After these attacks had struck him down several times, Shepard finally realized it wasn't something he could simply tough out, and reluctantly made an appointment to see the flight surgeons. Following extensive tests a panel of NASA doctors recommended he be removed immediately from the flight rotation.

The ailment proved to be Ménière's Syndrome. "The problem is not considered very significant for an earth-bound person, but it sure can finish you as a pilot," he said during a 1970 interview for Naval Aviator News. "I convinced myself it would eventually work itself out, but it didn't. Tom Stafford had told me about Dr. House, out in Los Angeles, who could perform an operation on this particular kind of inner ear trouble. At first it sounded a little risky but, in 1968, I finally decided on having it done. With NASA's permission I went out to California. In order to keep the whole business quiet, Dr. House and I agreed that I should check into the hospital under an assumed name. It was the doctor's secretary who came up with it. So, as Victor Poulis, I had the operation, and six months later my ear was fine."

Although his surgery was successful, Shepard had lost his chance to fly on Gemini, and there were serious doubts that he would ever fly into space again. Earlier, in order to remain part of the astronaut cadre, he had accepted an interim appointment as Chief of the Astronaut Office, which made him a major force in the training and assignment of his fellow astronauts. Eventually his never-say-die attitude would see him regain active astronaut status, and he quickly began a determined campaign for a slot aboard a manned Apollo lunar mission.

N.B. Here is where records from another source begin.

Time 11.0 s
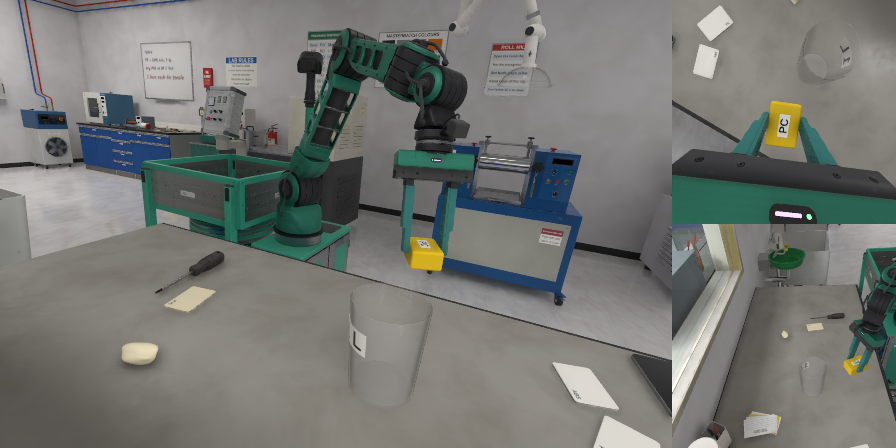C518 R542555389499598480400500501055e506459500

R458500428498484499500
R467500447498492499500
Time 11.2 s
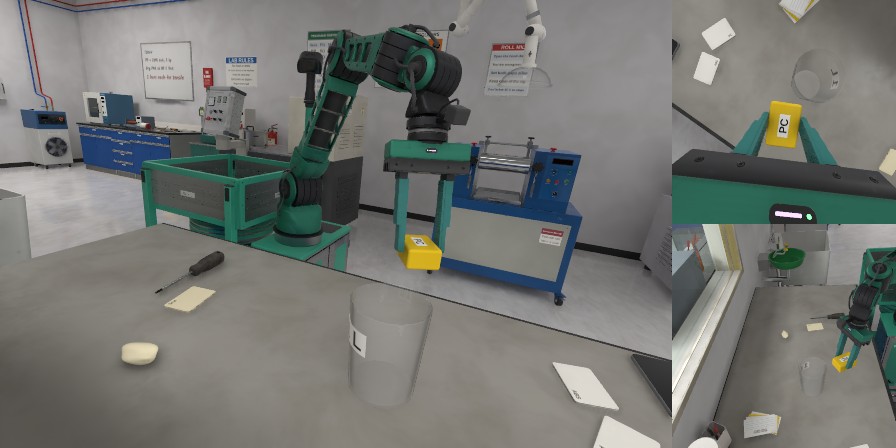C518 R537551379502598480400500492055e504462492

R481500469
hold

Almost a decade after his pioneering flight aboard Freedom 7, 47-year-old Shepard made a second and final trip into space as commander of Apollo 14, launched on 31 January 1971. In doing so, he became the oldest of the twelve men whose footprints still remain embedded in the lunar soil. He spent thirty-three hours traversing and exploring the Fra Mauro area together with Edgar Mitchell, and freely admits shedding tears of wonder and joy when he stood on the moon's surface for the first time beneath Lunar Module Antares.

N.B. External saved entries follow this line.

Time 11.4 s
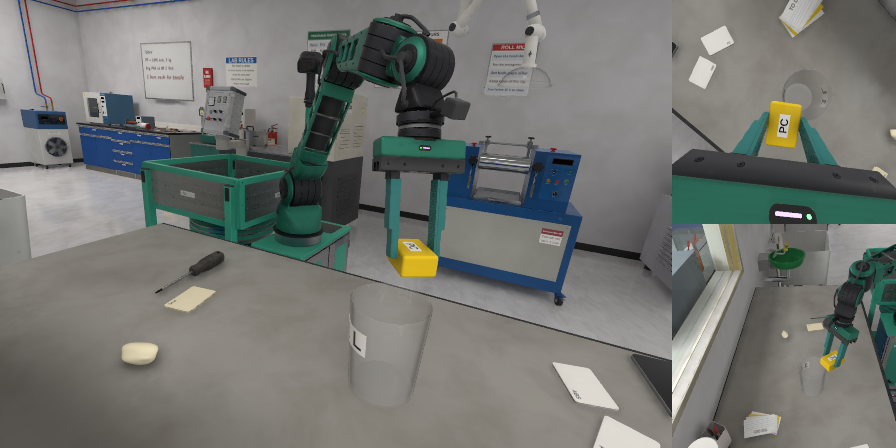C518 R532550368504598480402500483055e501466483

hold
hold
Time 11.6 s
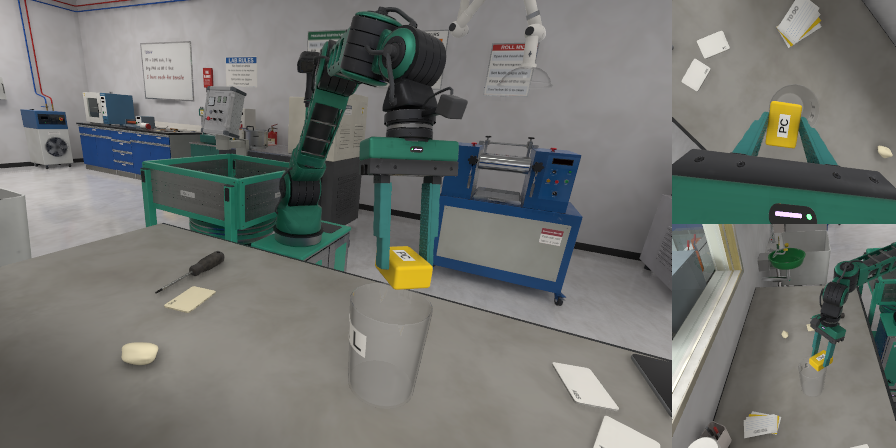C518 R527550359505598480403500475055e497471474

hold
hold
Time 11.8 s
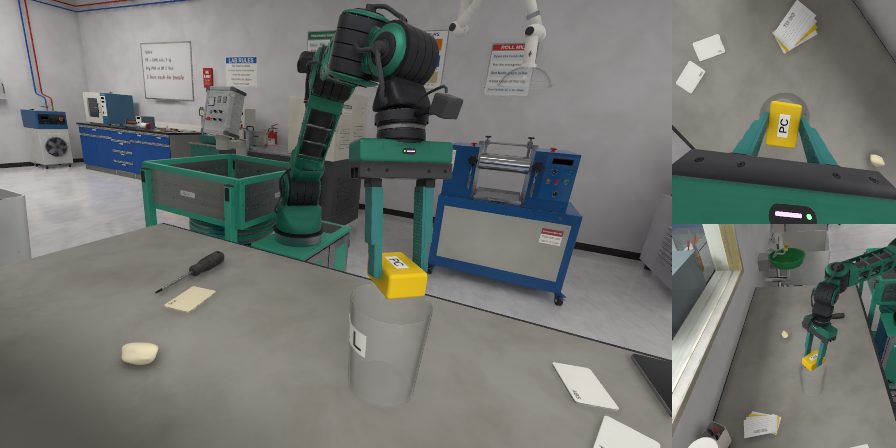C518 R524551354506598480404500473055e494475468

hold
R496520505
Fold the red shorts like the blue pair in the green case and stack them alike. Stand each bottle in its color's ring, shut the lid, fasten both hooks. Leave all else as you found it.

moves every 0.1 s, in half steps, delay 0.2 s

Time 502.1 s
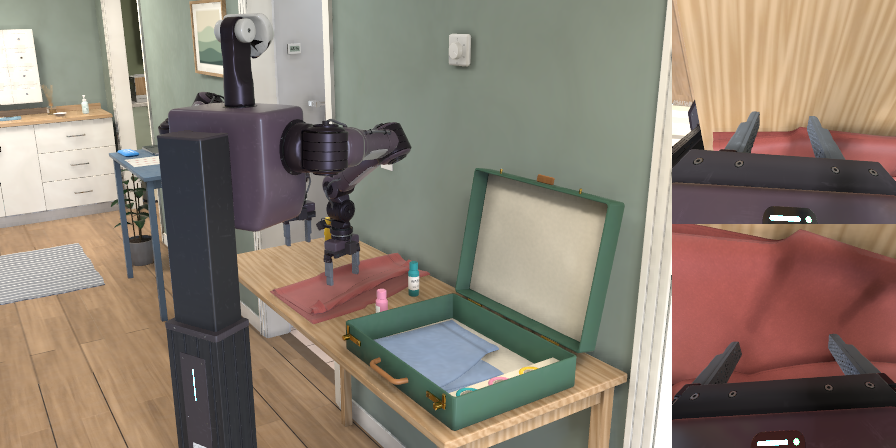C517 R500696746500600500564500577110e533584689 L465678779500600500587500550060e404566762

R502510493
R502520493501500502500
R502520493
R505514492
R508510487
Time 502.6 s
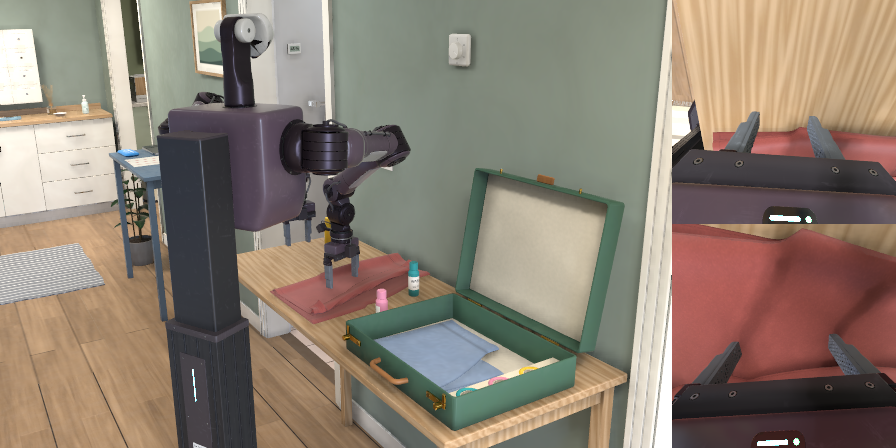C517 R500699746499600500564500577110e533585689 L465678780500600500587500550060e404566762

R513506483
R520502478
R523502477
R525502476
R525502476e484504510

At the end of their final lunar excursion, Shepard impishly pulled out a club head he had secretly brought along and clipped it onto the shaft of a soil-sample scoop. He then dropped a golf ball onto the surface of the moon and began a modified one-armed backswing. "Unfortunately the suit is so stiff I can't do this with two hands," he reported back to Earth, "but I'm going to try a little sand trap shot here." Using only his right hand he whacked the first of two balls for what he later described with a wide aviator's grin as "miles and miles."

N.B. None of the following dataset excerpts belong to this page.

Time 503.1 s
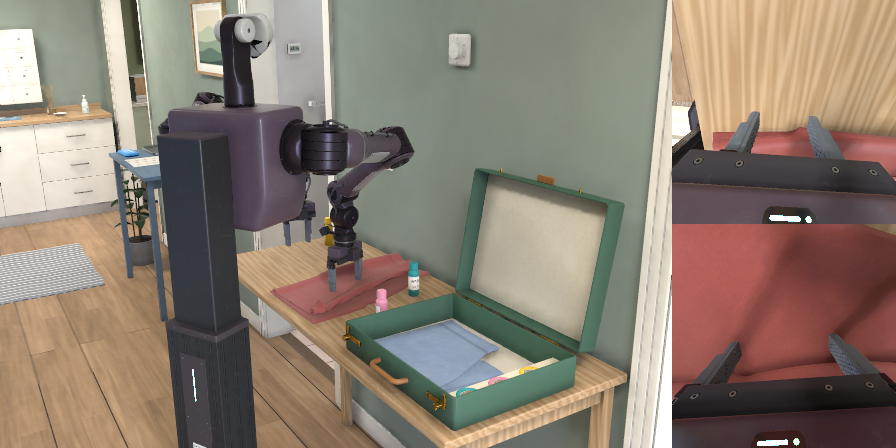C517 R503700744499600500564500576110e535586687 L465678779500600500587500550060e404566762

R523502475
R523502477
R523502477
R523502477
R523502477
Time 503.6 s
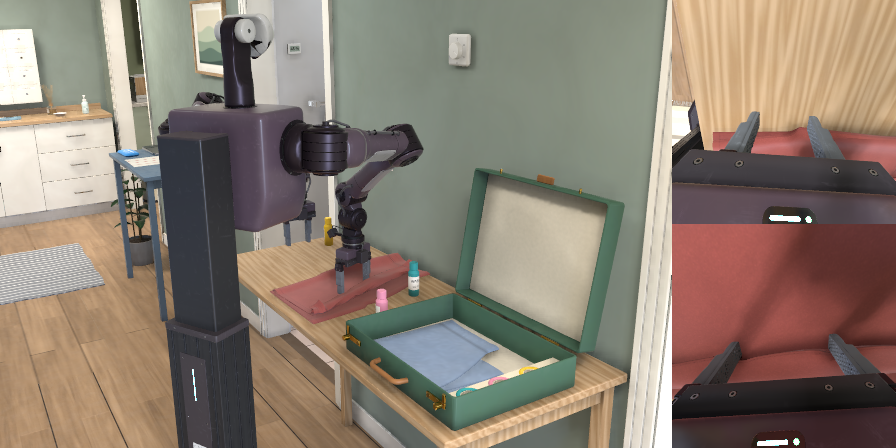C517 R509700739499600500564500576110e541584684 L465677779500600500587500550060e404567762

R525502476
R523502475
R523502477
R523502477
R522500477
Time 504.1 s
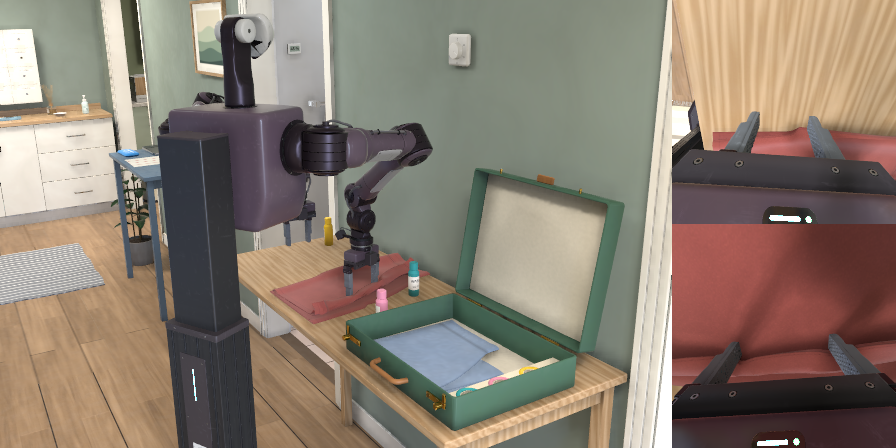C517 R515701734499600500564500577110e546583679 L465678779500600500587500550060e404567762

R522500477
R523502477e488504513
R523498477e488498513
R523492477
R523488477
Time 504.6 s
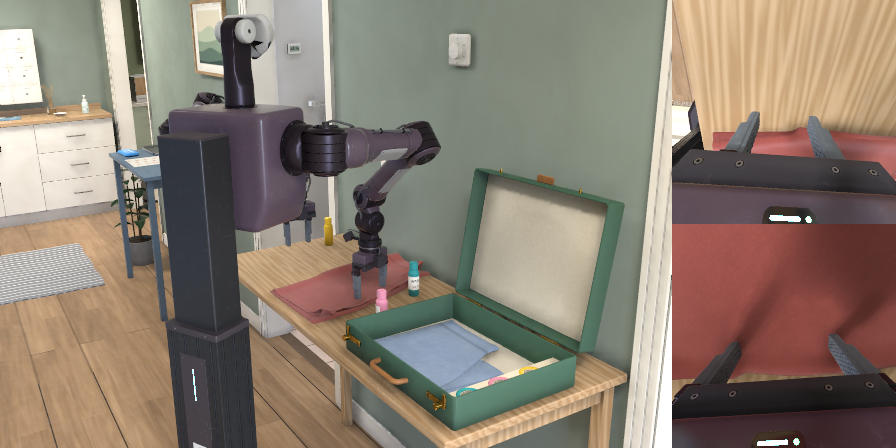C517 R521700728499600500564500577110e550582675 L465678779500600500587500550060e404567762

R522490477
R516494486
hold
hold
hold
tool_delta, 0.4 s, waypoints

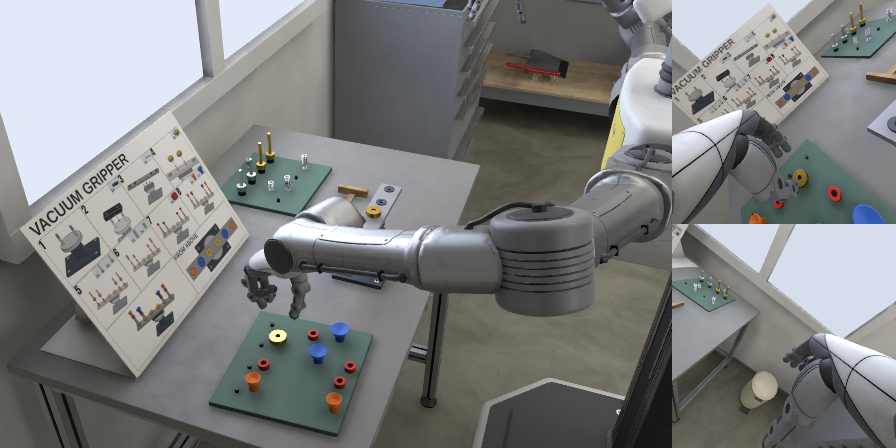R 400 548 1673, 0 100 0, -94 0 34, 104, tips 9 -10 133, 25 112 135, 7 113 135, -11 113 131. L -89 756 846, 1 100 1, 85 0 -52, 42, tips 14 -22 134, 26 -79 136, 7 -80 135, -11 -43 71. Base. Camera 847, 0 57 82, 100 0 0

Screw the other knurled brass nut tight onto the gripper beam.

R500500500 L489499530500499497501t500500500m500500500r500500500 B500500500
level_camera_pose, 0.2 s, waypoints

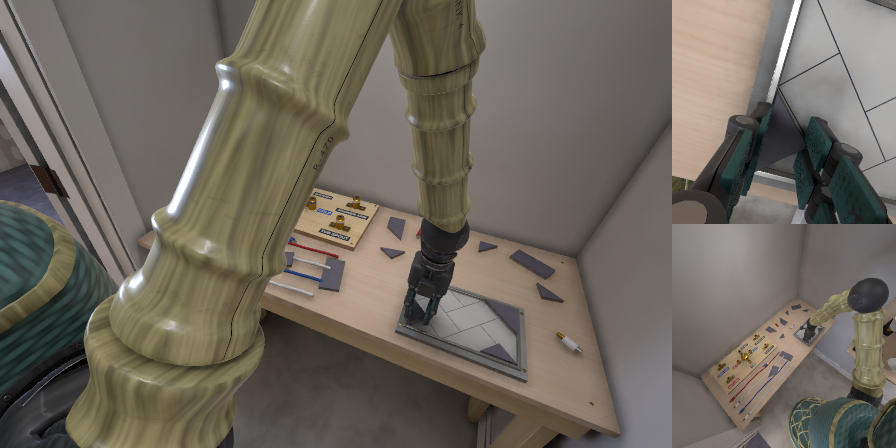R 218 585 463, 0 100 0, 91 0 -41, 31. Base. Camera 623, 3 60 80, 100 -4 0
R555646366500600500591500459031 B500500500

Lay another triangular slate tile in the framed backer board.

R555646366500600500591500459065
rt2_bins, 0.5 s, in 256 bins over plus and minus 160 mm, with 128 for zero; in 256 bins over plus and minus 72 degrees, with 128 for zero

Alan Shepard on the lunar surface, Apollo 14 (Photo: NASA)

Once, in an interview for the Hall of Science and Exploration, Shepard was asked what he would nominate as his proudest accomplishment, and he said it was being chosen to make the first manned American flight into space. "That was competition at its best," he stated, with his usual unapologetic candor. "Not because of the fame or the recognition that went with it, but because of the fact that America's best test pilots went through this selection process down to seven guys, and of those seven, I was the first one to go. That will always be the most satisfying thing for me.

"During the actual process of flying aircraft, or flying the Spirit of St. Louis, one doesn't think of oneself as being a hero or historical figure. One does it because the challenge is there, and one feels reasonably qualified to accomplish it." After a pause he added, "I must admit, maybe I am a piece of history after all."

On Tuesday, 21 July 1998, the world lost America's first astronaut in space to the insidious disease leukemia. He had fought a typically stoic and mostly private two-year battle against the tenacious cancer, but it was a fight even he could not win.

Rear Admiral Alan Shepard, an authentic twentieth century hero, passed away in his sleep at the Monterey Community Hospital in California. He was 74 years old.